LitPads is built on Apple's AVAudioEngine with pre-loaded audio buffers for near-instant playback response. The 4-voice round-robin pool per pad handles rapid retriggering without clicks or audio artifacts. Anti-click processing applies 128-sample micro-fades at buffer boundaries for clean transitions between sounds.

How Does Setlist Mode Work for Live Shows?

LitPads setlist mode organizes pre-programmed audio cue sequences for live shows. Each setlist contains an ordered list of cues. Each cue can trigger multiple sounds simultaneously. Three advance modes control progression: manual (operator presses GO), auto-advance (fires when current audio finishes), and timed (fires after a configurable delay).
Manual
Operator presses GO
Auto-Advance
Fires when current audio finishes
Timed
Fires after configurable delay

The performance UI displays a vertical scrolling cue list with the current cue highlighted in green with expanded operator notes. Past cues appear grayed out with checkmarks. The next cue shows a blue arrow indicator. A large GO button at the bottom advances to the next cue. Auto-scroll keeps the current cue centered in view. On Mac, the spacebar advances cues.

Cue notes give operators written instructions directly in the performance view. Notes like "wait for applause to die down" or "cue after pastor finishes prayer" appear below the cue name, visible only to the operator. This eliminates the need for a separate cue sheet printed on paper.

No other soundboard app offers setlist mode. The theatre soundboard guide covers how to build setlists specifically for theatrical productions with multi-cue scenes and timed transitions.

Which Play Modes Matter for Live Performance?

Hold mode plays a sound only while the pad is pressed, which gives performers precise control over effect duration. Loop mode sustains ambient textures and backing tracks continuously. One Shot with Restart retrigger mode ensures clean transitions between longer sounds. Toggle mode starts and stops tracks with a single press.

Hold mode is the most performance-oriented play mode. A DJ holds a siren during a buildup and releases at the drop.
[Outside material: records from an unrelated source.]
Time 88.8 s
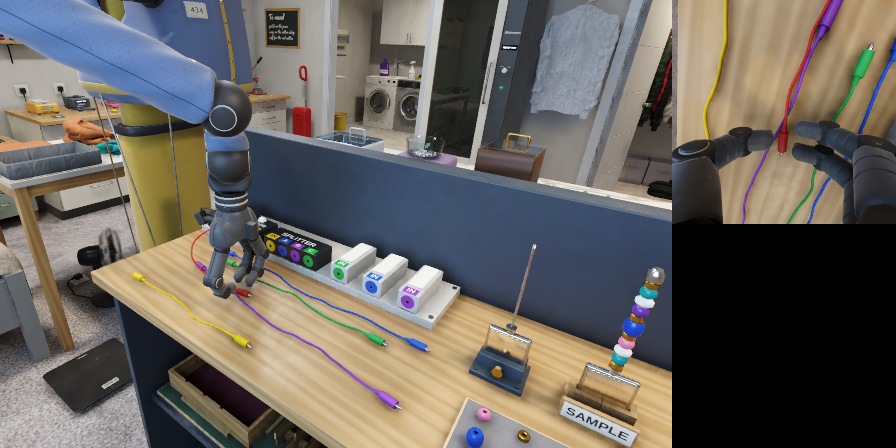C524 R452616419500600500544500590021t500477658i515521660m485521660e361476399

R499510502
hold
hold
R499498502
A theatre operator holds crowd noise during a scene and releases when dialogue starts. A musician holds a sustained chord pad and releases for the transition. The physical gesture of holding and releasing creates a performance dynamic that timed playback cannot replicate.

Board play mode controls how pads interact within a board. Exclusive mode on a backing track board ensures only one track plays at a time: triggering a new song stops the previous one. Layer mode on an effects board lets multiple effects fire simultaneously. Different boards operate independently, so a backing track board in Exclusive mode and an effects board in Layer mode coexist without interference.
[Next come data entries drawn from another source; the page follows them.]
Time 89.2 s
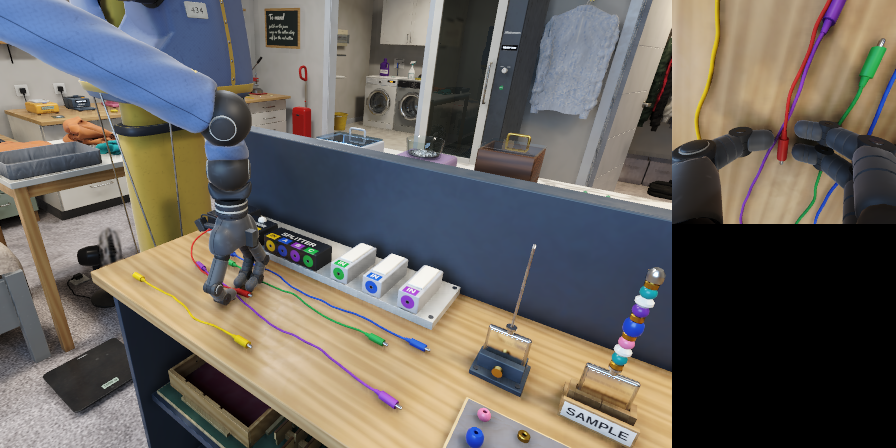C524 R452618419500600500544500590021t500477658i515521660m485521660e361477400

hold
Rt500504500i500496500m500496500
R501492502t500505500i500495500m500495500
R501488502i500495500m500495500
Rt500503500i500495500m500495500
How Do You Connect a Soundboard to a Venue PA System?

LitPads outputs audio through the device's default audio output. On Mac, connect via a USB audio interface, headphone jack to DI box, or Thunderbolt to a professional audio interface. On iPad, connect via the Lightning or USB-C headphone adapter to a DI box, or through a USB audio interface with a camera connection kit.
USB Audio InterfaceHeadphone to DI BoxThunderbolt InterfaceUSB-C Adapter

The signal chain for most live setups: LitPads on iPad or Mac outputs through a USB audio interface or headphone jack, into a DI box for impedance matching, then into the venue mixer channel. The sound engineer controls the soundboard's volume in the house mix independently from other inputs.

LitPads supports background playback, so audio continues if the screen locks or the app moves to the background on iPad. Lock screen controls show play/pause/stop without unlocking the device, which is useful when the performer cannot interact with the screen during a song.

How Do Musicians and Theatre Operators Use LitPads Differently?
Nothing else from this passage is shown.